Ни блестящие монархи, ни заштатные князьки не отказывали себе в разнообразных удовольствиях, которые предоставляла столица Габс-бургов. Роскошные балы, обильные трапезы, званые вечера, галантные визиты к красавицам составили содержание Венского конгресса едва ли не в большей степени, чем дипломатический шпионаж и политические интриги. Танцевали охотнее всего и преимущественно вальс, польку и галоп, заменившие главные танцы XVIII века – менуэт и котильон. Именно во время конгресса получил международное распространение венский вальс. Популярностью пользовался оркестр капельмейстера Михаэля Памера, в котором пятилетием позже заиграл молодой скрипач Иоганн Штраус-отец. В Придворном театре изредка давал концерты серьезный Людвиг ван Бетховен, но не он считался главной венской музыкальной знаменитостью. “Во время конгресса много развлекались, много вальсировали, много занимались любовью, но могло ли быть иначе? – задает риторический вопрос Марсель Брион. – У этого общества была потребность развлекаться, и если ему нравились фривольные развлечения, если оно охотнее слушало скрипку, чем Бетховена, то не потому ли, что в этих сумерках монархий люди тщетно пытались сохранить легкомысленное общество, все еще охваченное беспечностью, блистающее изяществом, очарованием, роскошью и красотой?” Если французский историк прав, то можно констатировать: Вена продлила сумерки старого мира, сохранив свой имперский танцевальный характер (названный кем-то из писателей “веселой духовностью”) еще на целое столетие.
После окончания конгресса в Вене не погасли гирлянды танцевальных залов. “Композиторы XIX века писали вальсы с таким же рвением, с каким их предшественники столетием раньше сочиняли менуэты, – замечает в биографии семьи Штраусов немецкий писатель-музыковед Генрих Эдуард Якоб. – Вальс, создававшийся для танца, постепенно стал и симфонической формой, которую можно слушать в концертном исполнении и которую хочется больше слушать, чем танцевать, как, например, “Императорский вальс”[44]

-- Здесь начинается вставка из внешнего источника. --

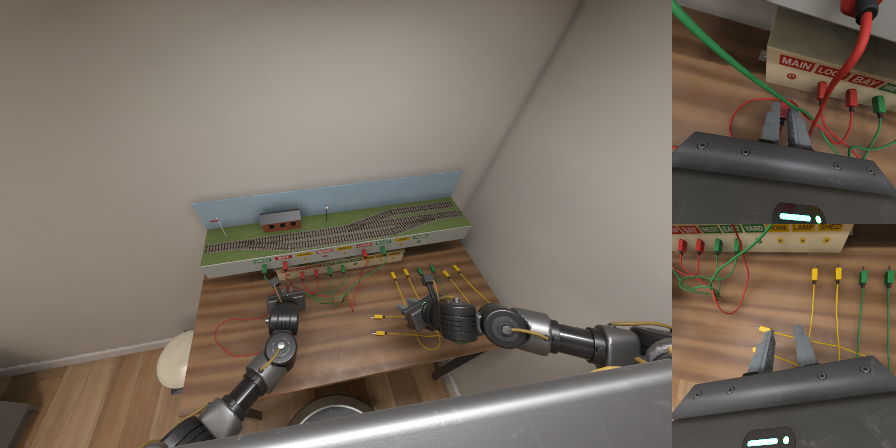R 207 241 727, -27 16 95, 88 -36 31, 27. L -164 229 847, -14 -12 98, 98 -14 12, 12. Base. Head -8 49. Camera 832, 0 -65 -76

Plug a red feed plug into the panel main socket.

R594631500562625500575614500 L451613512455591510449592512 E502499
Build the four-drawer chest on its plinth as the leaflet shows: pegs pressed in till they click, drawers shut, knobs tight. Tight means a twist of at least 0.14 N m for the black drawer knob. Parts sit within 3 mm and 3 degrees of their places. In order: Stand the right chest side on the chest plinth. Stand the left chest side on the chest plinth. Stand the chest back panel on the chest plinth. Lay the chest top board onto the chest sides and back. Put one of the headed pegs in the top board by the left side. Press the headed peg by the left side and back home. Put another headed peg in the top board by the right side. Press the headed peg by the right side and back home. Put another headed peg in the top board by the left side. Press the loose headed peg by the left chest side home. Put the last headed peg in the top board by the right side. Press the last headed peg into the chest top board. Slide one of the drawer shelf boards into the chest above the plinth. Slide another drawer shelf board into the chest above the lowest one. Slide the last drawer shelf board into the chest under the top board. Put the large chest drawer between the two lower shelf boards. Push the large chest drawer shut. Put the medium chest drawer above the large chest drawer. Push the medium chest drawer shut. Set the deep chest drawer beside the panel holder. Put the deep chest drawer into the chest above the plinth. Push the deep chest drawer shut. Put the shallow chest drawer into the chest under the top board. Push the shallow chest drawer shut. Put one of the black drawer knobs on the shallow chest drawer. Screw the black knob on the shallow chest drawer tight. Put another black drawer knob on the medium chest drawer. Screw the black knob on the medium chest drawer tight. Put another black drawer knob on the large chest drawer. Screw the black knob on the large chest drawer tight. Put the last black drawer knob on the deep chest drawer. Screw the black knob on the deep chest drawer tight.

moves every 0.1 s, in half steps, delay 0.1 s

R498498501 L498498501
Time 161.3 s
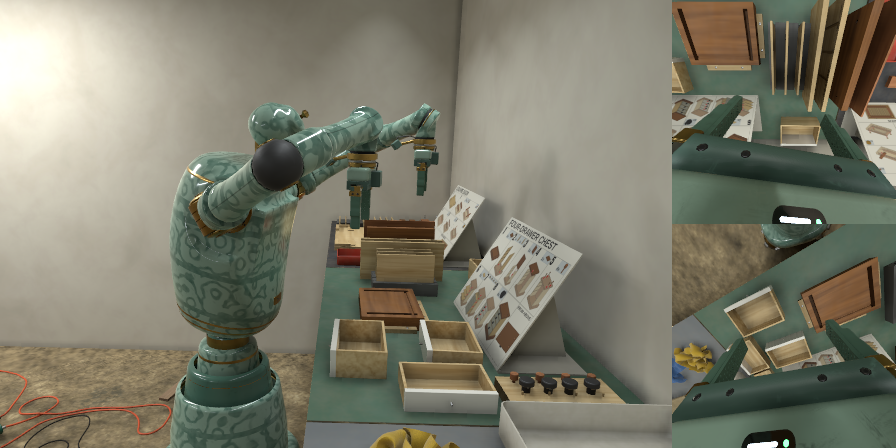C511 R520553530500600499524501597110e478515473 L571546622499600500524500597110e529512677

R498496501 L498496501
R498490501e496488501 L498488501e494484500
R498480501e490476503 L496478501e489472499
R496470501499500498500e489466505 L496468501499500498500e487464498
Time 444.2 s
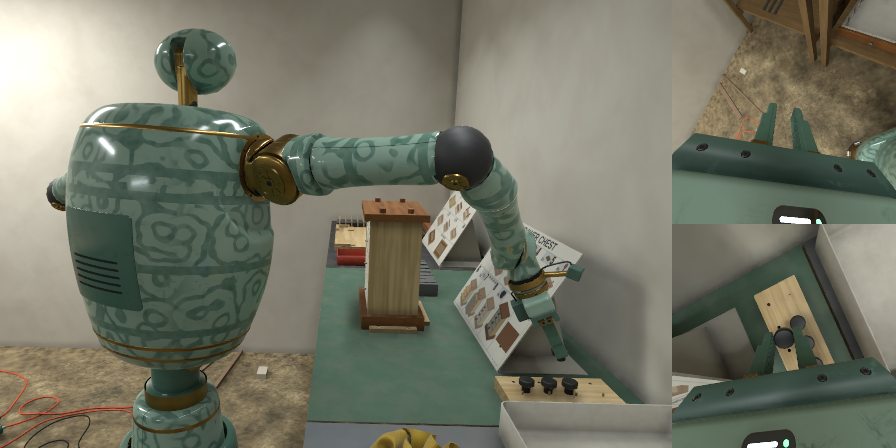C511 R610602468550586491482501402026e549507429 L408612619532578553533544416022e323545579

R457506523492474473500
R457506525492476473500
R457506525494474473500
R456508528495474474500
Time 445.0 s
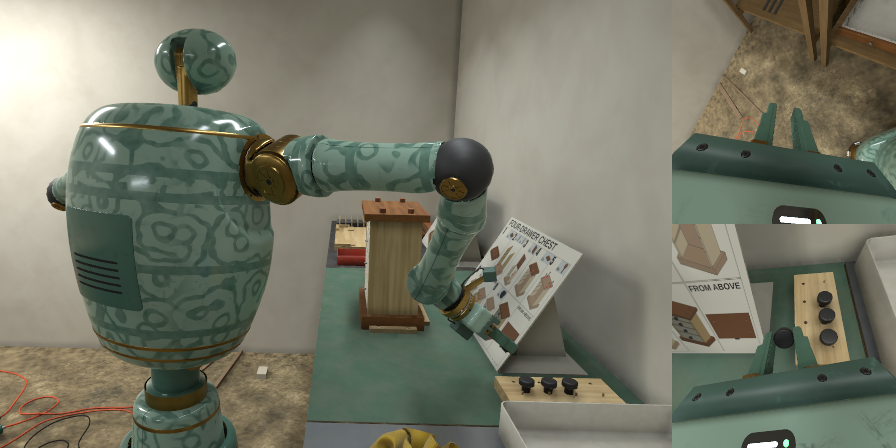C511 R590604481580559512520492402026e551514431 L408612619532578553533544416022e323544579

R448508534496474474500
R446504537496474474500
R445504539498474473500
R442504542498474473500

. Музыковеды считают вальс революционной танцевальной формой: кружение вокруг своей оси есть элемент участия в коллективном вращении, в отличие от статичного менуэта, символа старой эпохи. Жители Вены быстро осознали потребности нового общества. Широкая публика – мелкие чиновники, служащие, приказчики – желали и себя окружить роскошью, сравнимой с богатством дворянских салонов. Танцевальные залы были залиты светом хрустальных люстр, отражавшихся в громадных зеркалах; сверкающий паркет натирали воском; устроители вечеринок не жалели средств на изысканную мебель, дорогую посуду, пышные букеты.В середине XIX века, подсчитали историки, в Вене ежевечерне танцевали пятьдесят тысяч человек. Между собой соперничали танцевальные залы Прамера, Вольфсона, Шперля, Швенде, Доммайера – зал “София”, зал “Флора”, “Виноградная гроздь”, “Лунный свет”. На открытии зала “Аполлон” собралось пять тысяч человек; зал “Одеон” вмещал десять тысяч пар. Вот как современник описал одну венскую волшебную ночь: “Оркестра в танцевальном зале не видно, здесь, словно с неба, льется музыка, и яростные звуки скрипок придают ей совершенно дьявольскую окраску”. Воспоминание об этом бальном великолепии в сегодняшней Вене – танцевальный зал Курхаус, рампа которого плавным полукружием выводит к пруду Городского парка и памятнику Иоганну Штраусу-сыну: золотой маэстро самозабвенно играет на скрипке.
Венский хороший музыкальный тон распространился по всей империи. На Славянском острове в Праге и сейчас красуется танцевальный павильон Жофин, получивший имя в честь матери императора, эрцгерцогини Софии. Здесь, как и во всех приличных городах габсбургского государства, сезон балов начинался – и до сих пор начинается – в феврале. Танцевальные вечера проводят и городские власти, и профессиональные гильдии, от архитекторов и пожарных до врачей и полицейских. В Венгрии, Чехии, Хорватии, Польше сохраняются традиции школьных и гимназических выпускных балов (балов в настоящем смысле этого слова), где помимо вальсов исполняют народные танцы. Традиция неумолима: школьники, кружась на балах, отмечают событие, которое еще не произошло, ибо экзамены предстоят только весной. Иногда это находит шутливое отражение в надписях на “шерпах” – лентах через плечо, которые вручаются каждому выпускнику. Сын наших знакомых, пражский гимназист, вернулся с такого бала с лентой, украшенной надписью: “Выпускник этого года… В крайнем случае следующего”.